Chimeric Antigen Receptor T-cell (CAR-T) therapy has revolutionized cancer treatment by harnessing the immune system to target and destroy tumor cells. While CAR-T has demonstrated success in blood cancers, its effectiveness in solid tumors remains limited due to challenges such as poor tumor infiltration, immune suppression, and T-cell exhaustion. To improve therapy outcomes, computational modeling is essential for optimizing treatment parameters, predicting failures, and testing novel interventions. However, existing models of CAR-T behavior are often overly simplistic or computationally expensive, making them impractical for large-scale simulations.
This project aims to develop a scalable agent-based simulation of CAR-T therapy using BioDynaMo, an open-source high-performance biological simulation platform. By modeling T-cell migration, tumor engagement, and microenvironmental factors, we will investigate key treatment variables such as dosage, administration timing, and combination therapies. The simulation will allow researchers to explore how tumor microenvironment suppression (e.g., regulatory T-cells, hypoxia, immunosuppressive cytokines) affects CAR-T efficacy and what strategies such as checkpoint inhibitors or cytokine support can improve outcomes.
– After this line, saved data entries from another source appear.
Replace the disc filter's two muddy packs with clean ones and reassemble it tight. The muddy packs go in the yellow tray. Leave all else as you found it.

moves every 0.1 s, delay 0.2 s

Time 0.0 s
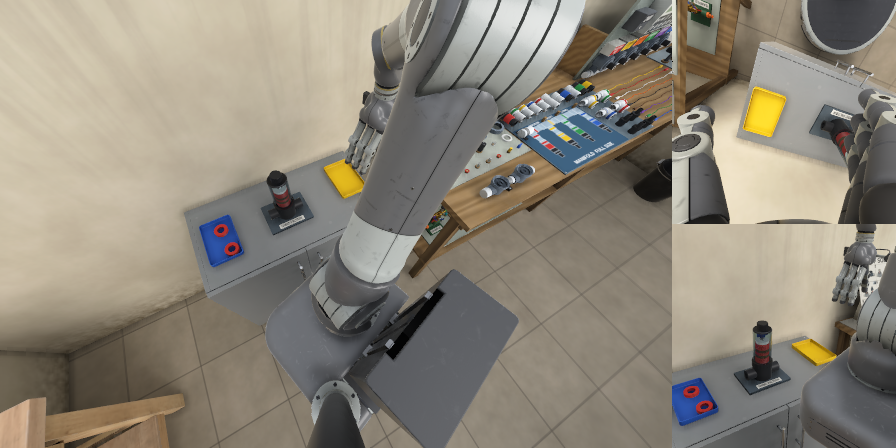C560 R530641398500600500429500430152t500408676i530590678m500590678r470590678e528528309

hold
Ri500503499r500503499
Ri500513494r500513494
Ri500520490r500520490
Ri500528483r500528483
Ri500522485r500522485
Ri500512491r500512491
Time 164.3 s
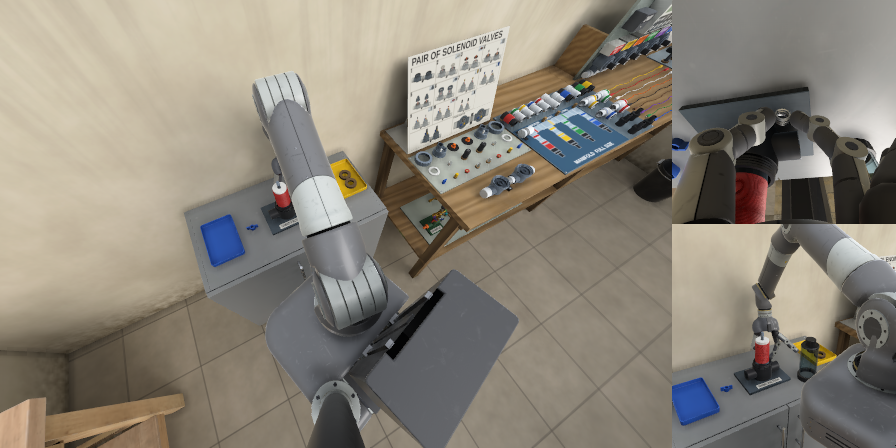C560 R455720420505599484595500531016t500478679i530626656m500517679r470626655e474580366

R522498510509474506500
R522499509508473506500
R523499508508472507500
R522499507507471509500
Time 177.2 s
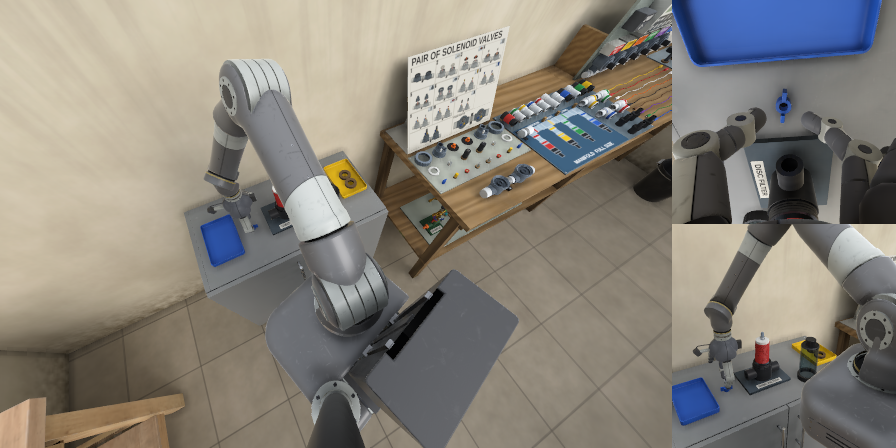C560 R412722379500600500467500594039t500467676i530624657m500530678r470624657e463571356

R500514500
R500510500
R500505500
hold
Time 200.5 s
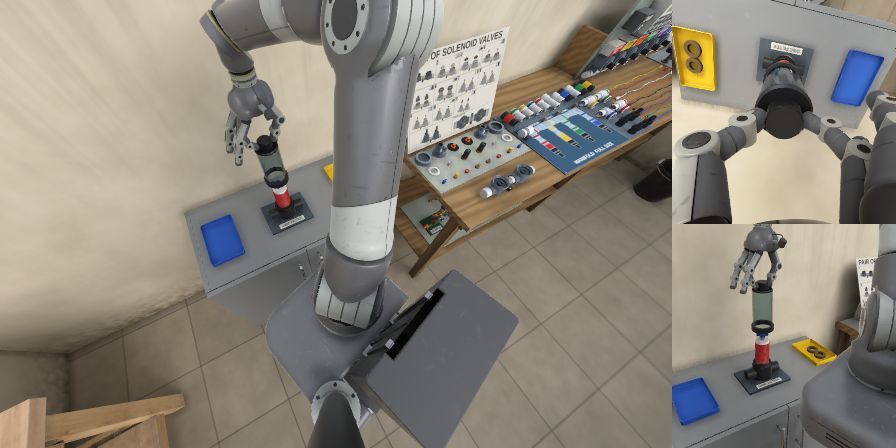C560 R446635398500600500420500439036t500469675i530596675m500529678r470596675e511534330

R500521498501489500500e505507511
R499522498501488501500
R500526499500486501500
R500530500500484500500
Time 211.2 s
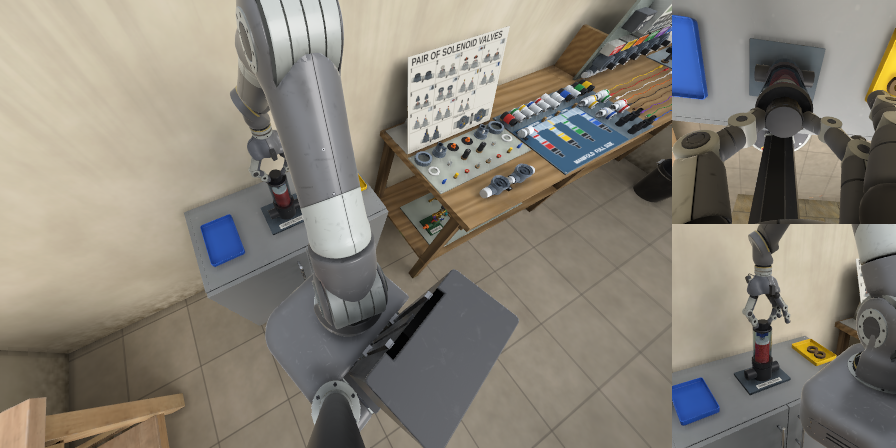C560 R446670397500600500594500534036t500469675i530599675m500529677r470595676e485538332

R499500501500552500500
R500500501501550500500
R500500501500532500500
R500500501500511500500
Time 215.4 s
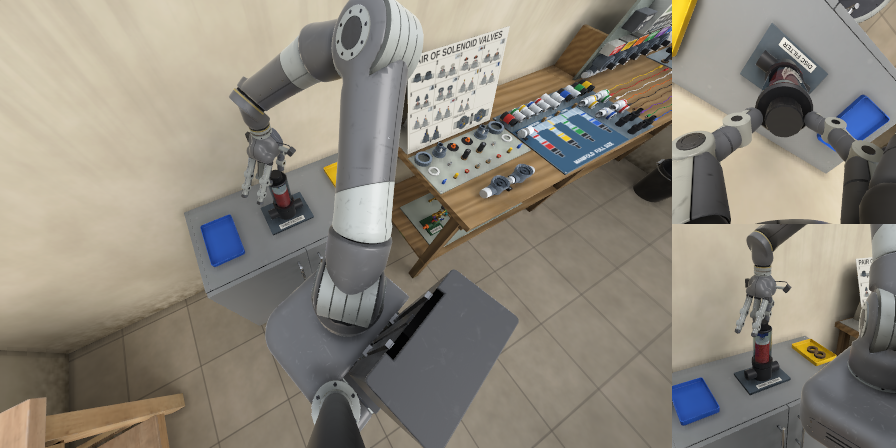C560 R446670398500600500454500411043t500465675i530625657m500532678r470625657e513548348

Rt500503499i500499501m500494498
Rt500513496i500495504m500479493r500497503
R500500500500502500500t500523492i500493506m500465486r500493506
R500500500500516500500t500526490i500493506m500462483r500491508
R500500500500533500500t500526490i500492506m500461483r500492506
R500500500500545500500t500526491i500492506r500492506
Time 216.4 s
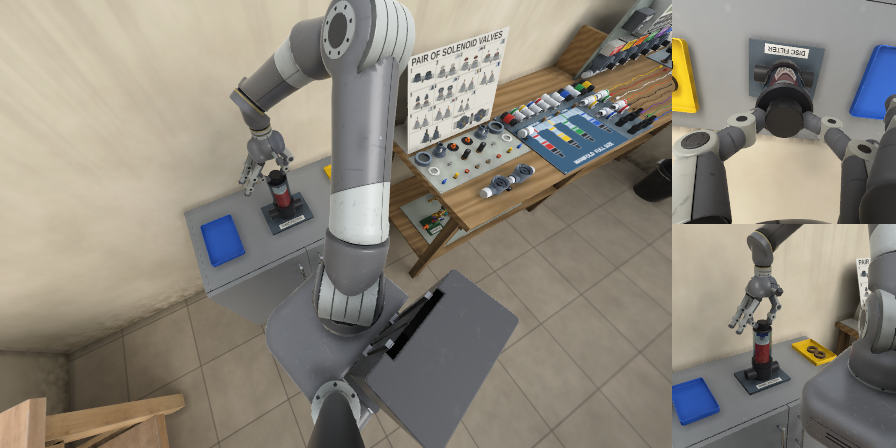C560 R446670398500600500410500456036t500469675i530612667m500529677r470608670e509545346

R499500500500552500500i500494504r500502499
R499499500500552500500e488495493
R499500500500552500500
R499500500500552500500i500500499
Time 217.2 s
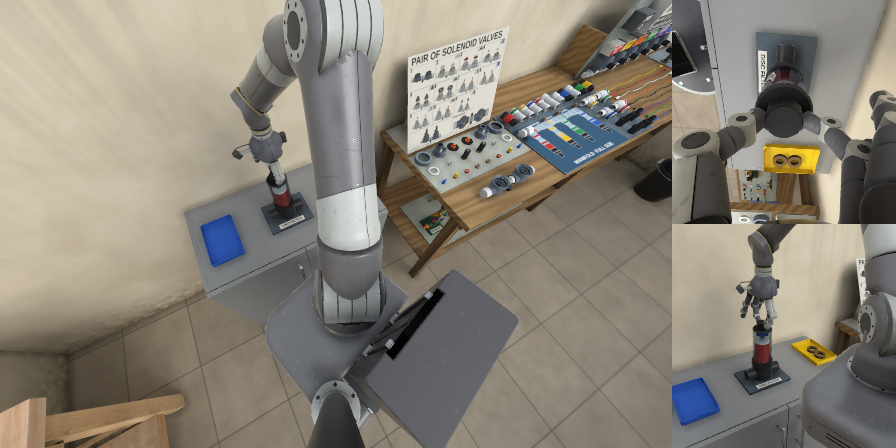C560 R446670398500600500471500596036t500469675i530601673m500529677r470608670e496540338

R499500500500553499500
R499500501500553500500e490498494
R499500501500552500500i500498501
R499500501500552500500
The final deliverable will be a fully documented, reproducible BioDynaMo simulation, along with analysis tools for visualizing treatment dynamics. The model will provide insights into the optimal CAR-T cell dosing, tumor penetration efficiency, and factors influencing therapy resistance. This project will serve as a foundation for in silico testing of immunotherapies, reducing the need for costly and time-consuming laboratory experiments while accelerating the development of more effective cancer treatments.